The Korean Fried Chicken had a flavorful coating, but it sat atop anonymous, mass-market chicken with no intrinsic taste or texture. Sauce can only do so much. Ingredients matter. Tomorrow I take this to the homeless guy at Haskell and I-75.

The Shrimp Roll, however, was genuinely good: crisp exterior, earthy shrimp filling, and a five-spice honey that—while indulgent—worked.

The standout dish of the night was the Branzino. Properly cooked, with appealingly earthy flesh, it was complemented by Thai herbs and a piquant sauce ringing the plate. The salmon roe was used too sparingly, but this was the one dish that suggested a competent kitchen might exist somewhere behind the scenes.
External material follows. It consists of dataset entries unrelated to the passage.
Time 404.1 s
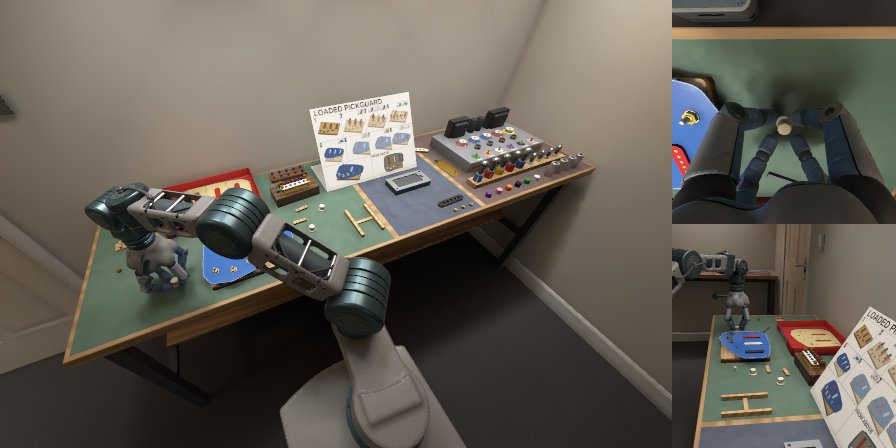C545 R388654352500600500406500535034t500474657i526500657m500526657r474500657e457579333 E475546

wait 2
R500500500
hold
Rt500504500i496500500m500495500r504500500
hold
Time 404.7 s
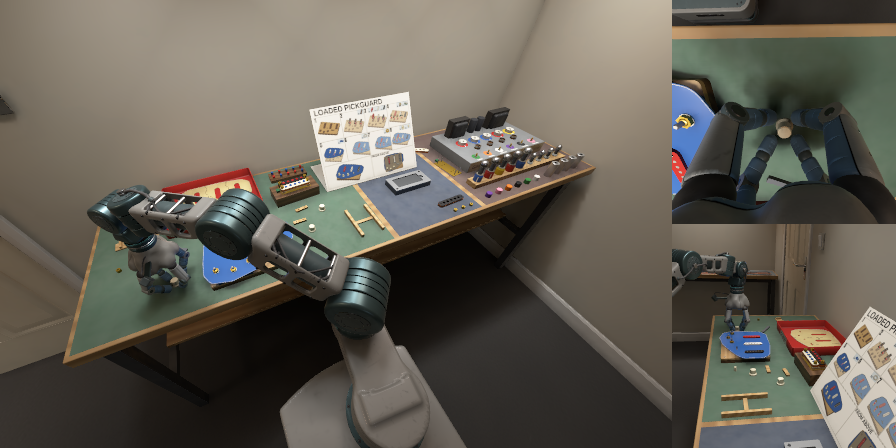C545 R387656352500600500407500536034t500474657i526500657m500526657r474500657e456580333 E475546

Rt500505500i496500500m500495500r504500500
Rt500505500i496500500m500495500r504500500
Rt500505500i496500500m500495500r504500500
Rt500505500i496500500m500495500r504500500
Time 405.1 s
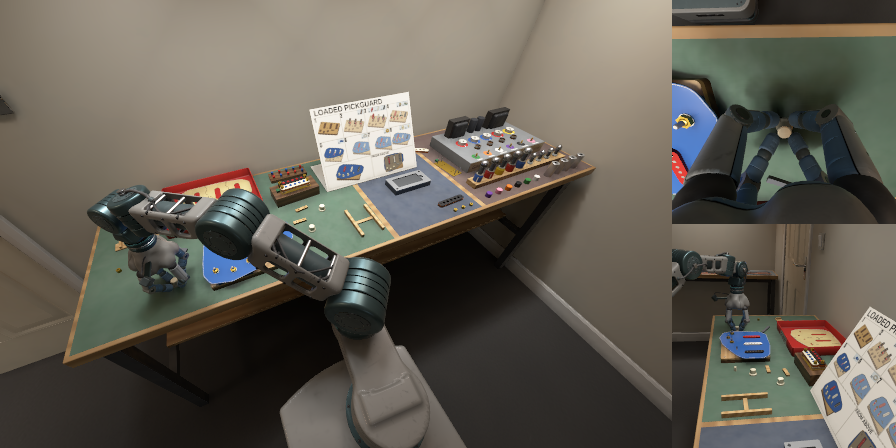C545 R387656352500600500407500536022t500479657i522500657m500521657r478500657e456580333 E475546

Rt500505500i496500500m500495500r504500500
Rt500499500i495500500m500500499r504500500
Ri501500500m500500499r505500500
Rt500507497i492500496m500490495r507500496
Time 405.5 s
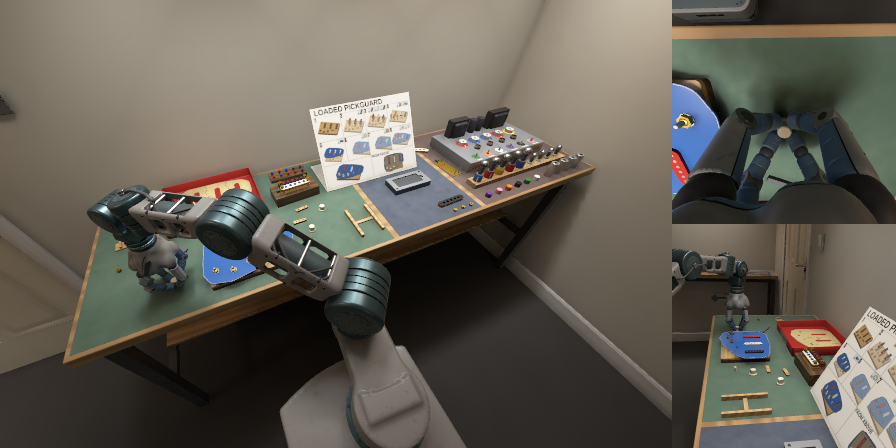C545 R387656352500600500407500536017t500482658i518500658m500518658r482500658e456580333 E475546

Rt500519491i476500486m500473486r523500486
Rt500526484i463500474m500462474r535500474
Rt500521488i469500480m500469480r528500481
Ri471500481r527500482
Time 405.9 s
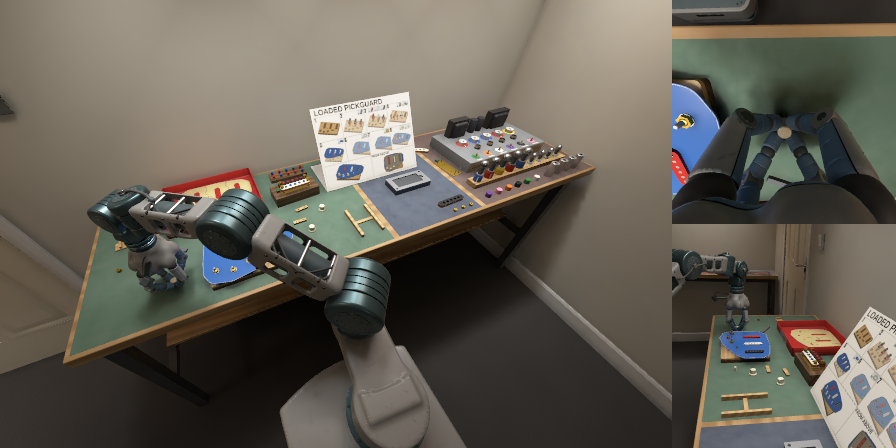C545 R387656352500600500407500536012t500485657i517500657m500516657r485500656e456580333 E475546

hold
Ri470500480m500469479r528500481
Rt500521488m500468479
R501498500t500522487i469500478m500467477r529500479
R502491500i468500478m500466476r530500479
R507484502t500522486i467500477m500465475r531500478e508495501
Dessert and the Final Breakdown
We both ordered the lava cake. One bite was enough.
Heavy, dull, and joyless, it offered little flavor or pleasure. By contrast, the accompanying ice cream was excellent—clearly housemade and reminiscent of well-executed PacoJet work. Someone in that kitchen knows what they’re doing. Unfortunately, it wasn’t the person responsible for dessert.
Even stranger was the wait. The time between finishing our mains and receiving dessert—an item requiring no cooking, only plating—exceeded the time it took us to eat the first two courses combined. A junior food runner eventually appeared to explain that the kitchen was short-staffed.
If the kitchen is short-staffed, why does the handheld POS insist on a minimum 20 percent tip? Why isn’t there some acknowledgment—financial or otherwise—that the guest is subsidizing systemic failure?
I tipped the 20 percent, mostly to escape.

Verdict
Groot Hospitality—the corporate owner—has earned a place on my personal no-return list. “Hospitality” is an ironic name for an operation where management appears disengaged, service systems are broken, and accountability is absent.
The dining room skewed young, which may explain some tolerance for chaos. Older diners (over 30) —those with broader culinary reference points—appear to have already voted with their feet.
Komodo Dallas is not just disappointing. It is dysfunctional. And until management decides that details, leadership, and guests actually matter, no amount of branding or buzz will save it.